Thanks very much to Dan Filler for his invitation to come into the faculty lounge and sit for a spell.
Beginnings invite some speculation on why we're starting something new. Generations of students in freshman literature classes have studied John Winthrop's sermon on the Arabella ("A Modell of Christian Charity"--you know, the one President Reagan remade into America is a "shining city on a hill." Winthrop said "wee must consider that wee shall be as a citty upon a hill," but that's really a story for another time).
While yet another law blog isn't the grand undertaking of a new colony, in this cost-benefit world we live in, one ought to think seriously before devoting time to an enterprise that threatens to consume lots of time--and maybe have other costs as well. What might those other costs be? Well....
A while back over at the Leiter Reports, Professor Leiter took up Geoff Rapp's discussion of entry-level salary negotiation. Leiter converted the discussion into things that junior faculty can do to rock their boats. We're all our own worst enemies, of course. One struggle is to limit the damage that we do to ourselves. I think Leiter has some very sound advice along those lines. But that got me to thinking about a question that's been increasingly on my mind: is blogging good for the career of the legal academic who does it?
For obvious reasons, this question is important to me. I blog for a bunch of reasons. My primary goal over at propertyprof, where I'm a more or less permanent guest, is to help bring attention to important scholarship. I talk about scholarship that I've enjoyed--often times it's books, sometimes the books may be peripheral to property but they're ones that propertyprofs would probably really enjoy. At other times it's articles that I've read and enjoyed or thought about. I wish I had more time for that, because I enjoy participating in a community of scholars. Also, learning from scholarship is one of the great (few) joys of my life.

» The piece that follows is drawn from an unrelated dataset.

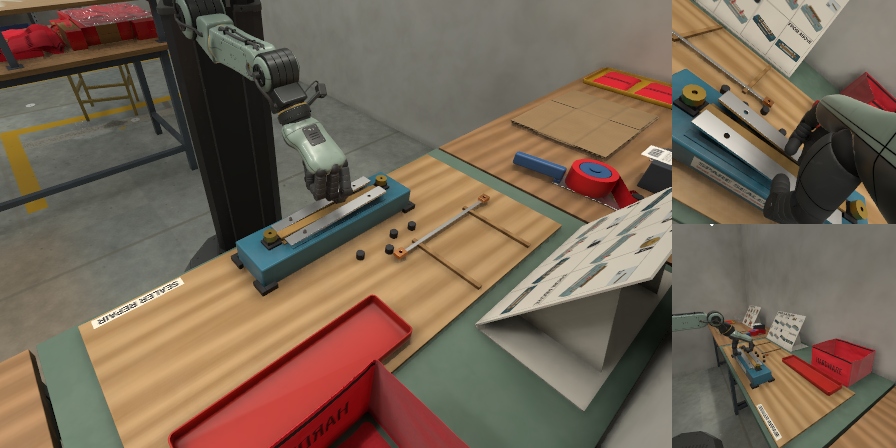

Along those lines, I've been talking about other scholarship (often on rankings--ok, ok, so that borders on the gossipy rather than scholarship. Actually, it crosses the border). Our friends over at elsblog have been kind enough to take that work on bar pass rates seriously (and on the Hylton rankings, too). Sometimes I've tried out a few of my half-baked (well, maybe still thawing) ideas--like aloha jurisprudence and "what missionaries thought about property law"--or suggested some student note topics. Sometimes the posts are on trends (or advice) in book publishing--a subject on which I have a great interest, but perhaps less knowledge.
Then again, some of the posts are light-hearted: the relationship between fashion consulting and legal realism?! Humor's good now and then, but a little bit of it goes a long way. Sometimes I'll mull over posts for a really long time and vet them. (This one's been sitting on my hard drive for nearly a year as I've debated what to do with it.) Of course, the people I often ask are bloggers and I'm not sure they have the same standards of cautiousness that the rest of the legal academy does. Moreover, one needs to be careful about exposing too many light ideas or little-though-through ideas to the public light. Jim Lindgren gave me some very sound advice when I was first starting out: do the best you're capable of on talks. (I think his phrase was "ace your talks.") That probably applies in exponential form to blogging.
My hope and expectation is that the faculty lounge will have just the right balance of substance--talking about recent scholarship and other substantive subjects--with the light but interesting conversation that we all go to the lounge to get. But bloggers, in the effort to say interesting things, may take controversial stands--we may lose friends rather than gain them.
In this beginning, I have a question (and please, spare my ego--I don't want to know whether people think less of me!): what percentage of law bloggers hurt themselves by blogging? To paraphrase that famous Jim Morrison biography, does anyone get out alive?
I'm conscious that I'm raising this question, the question applies to me as well. And so I've asked a bunch of friends about this post. Not surprisingly, they all said some version of . . . "that's a great idea for a post!" And then followed it up with some defenses of blogging. Don't ask a barber if you need a haircut, or a blogger if blogging's a good idea, I guess....
Final note: Perhaps, as Brian Leiter's recently suggested, the end of (legal academic) blogging's upon us. And perhaps that's because people realize that (1) it's absurdly time consuming and (2) it's sometimes (often?) a bad career move. But perhaps there's a still a role for the good old-fashioned schmooze (partly substantive, partly gossipy but light and positive at the same time). I certainly think that as law reviews increase their blogs, that they're adapting to the new world and thus taking a slice of the blog traffic for themselves. Ah, amidst all the--largely justified--criticism of law reviews, we never said that they couldn't adapt. There's a reason they've been around for more than a century. Heck, they've outlasted the Interstate Commerce Commission!